No significant differences were seen in the frequency of TBI between the brain-cancer groups and their matched controls (OR, 0.83 for all verified central nervous system tumors; OR, 1.34 for all gliomas).
Zampieri et al. (1994) conducted a case–control study to assess risk factors related to brain tumors in 195 patients who presented with confirmed cerebral glioma in four neurosurgical departments in Italy. Controls were matched to cases on age, sex, date of hospitalization, and residence. A structured questionnaire was administered to assess education, occupation, environmental exposures, medical history, and history of TBI. TBI was classified as mild if LOC was brief and severe if LOC lasted for over 1 hour, and there were any related neurologic deficits, epilepsy, cranial fracture, or any neurologic procedure. The authors found no statistically significant association between malignant astrocytomas and history of TBI (OR, 0.5; 95% CI, 0.2–1.3). The study was limited in that there was a potential for substantial recall bias.

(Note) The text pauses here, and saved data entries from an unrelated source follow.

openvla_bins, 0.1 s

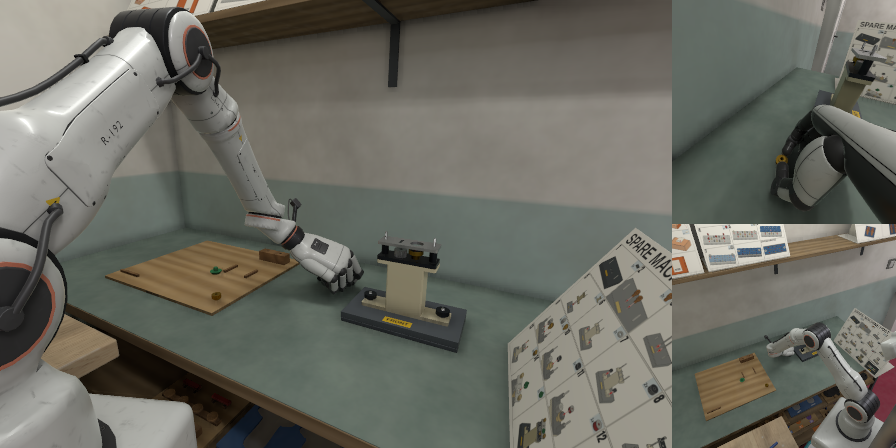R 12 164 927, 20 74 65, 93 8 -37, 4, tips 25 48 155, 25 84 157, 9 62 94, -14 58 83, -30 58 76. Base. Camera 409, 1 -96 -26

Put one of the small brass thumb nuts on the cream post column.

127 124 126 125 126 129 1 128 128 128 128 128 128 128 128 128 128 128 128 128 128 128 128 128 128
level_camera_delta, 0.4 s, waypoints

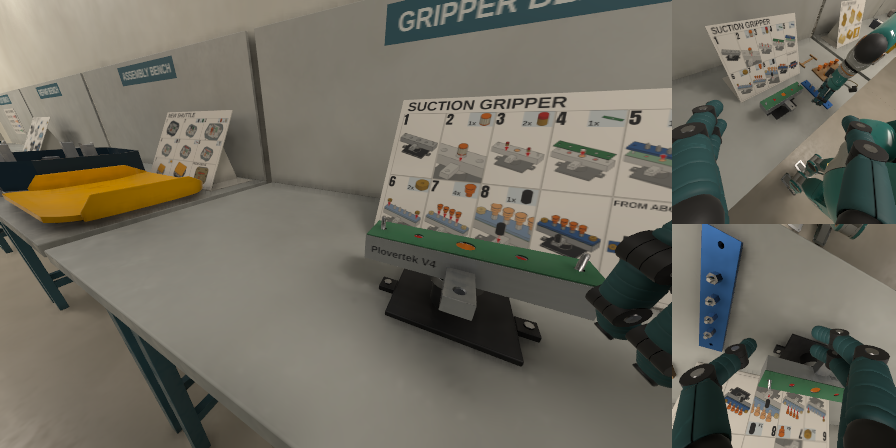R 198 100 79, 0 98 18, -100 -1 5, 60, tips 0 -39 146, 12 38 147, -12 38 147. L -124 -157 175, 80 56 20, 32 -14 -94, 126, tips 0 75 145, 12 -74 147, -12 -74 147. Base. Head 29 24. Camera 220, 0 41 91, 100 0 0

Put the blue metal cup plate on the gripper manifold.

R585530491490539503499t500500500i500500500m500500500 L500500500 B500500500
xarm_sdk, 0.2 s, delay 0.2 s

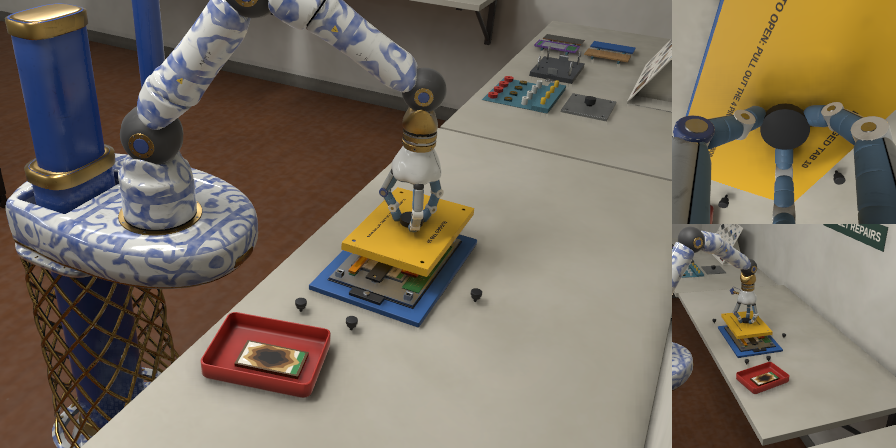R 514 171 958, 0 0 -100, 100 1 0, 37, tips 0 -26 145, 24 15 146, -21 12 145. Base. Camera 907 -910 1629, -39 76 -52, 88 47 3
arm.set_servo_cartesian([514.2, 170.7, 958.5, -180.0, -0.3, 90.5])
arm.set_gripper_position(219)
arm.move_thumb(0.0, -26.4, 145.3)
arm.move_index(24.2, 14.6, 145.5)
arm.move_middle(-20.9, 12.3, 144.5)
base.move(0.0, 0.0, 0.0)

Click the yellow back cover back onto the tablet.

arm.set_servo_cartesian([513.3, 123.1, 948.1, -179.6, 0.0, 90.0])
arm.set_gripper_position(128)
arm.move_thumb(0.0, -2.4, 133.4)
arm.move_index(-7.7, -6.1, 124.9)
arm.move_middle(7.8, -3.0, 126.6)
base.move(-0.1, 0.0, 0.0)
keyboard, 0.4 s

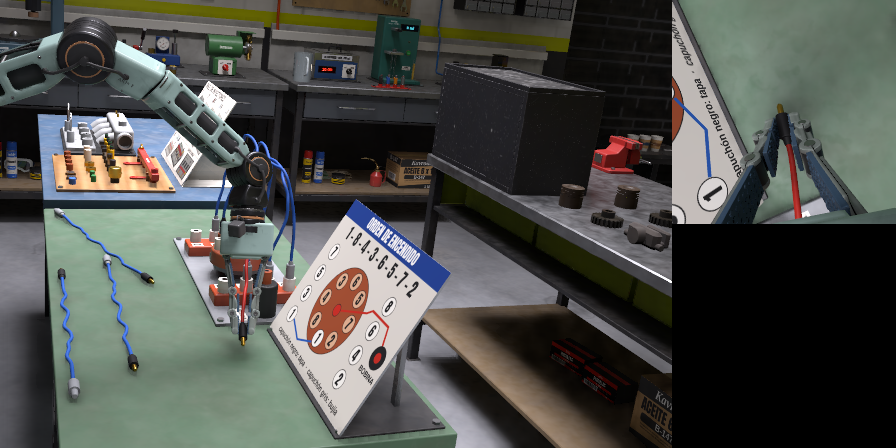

The committee reviewed 14 primary studies and two secondary studies of TBI and brain tumors and found mixed results. The three large population-based registry studies in Minnesota, Denmark, and Sweden found no association between TBI and risk of brain tumors, although the Danish study almost reached statistical significance. The Minnesota study was able to ascertain exposure up to 44 years earlier, and there were more than 3.2 million person-years of followup in the Swedish study. However, there is evidence from some of the other studies that there may be a weak but significant association between TBI and meningioma and that risk of brain tumors may be increased 10 years or more after TBI; this suggests the possibility of a long latent period before clinical presentation. The committee therefore does not believe that the possibility of an association between TBI and risk of later brain tumors is a closed question. It believes that longer-term followup, especially in large registry-based studies, is warranted to understand where there is measurable risk and, if it is increased, when and with what types of tumors it is most likely to be observable. For now, however, the committee concludes that the inconsistent results of the studies are most supportive of a classification of inadequate/insufficient evidence to determine whether an association exists.
The committee concludes, on the basis of its evaluation, that there is inadequate/insufficient evidence to determine whether an association exists between moderate or severe TBI and subsequent development of a brain tumor.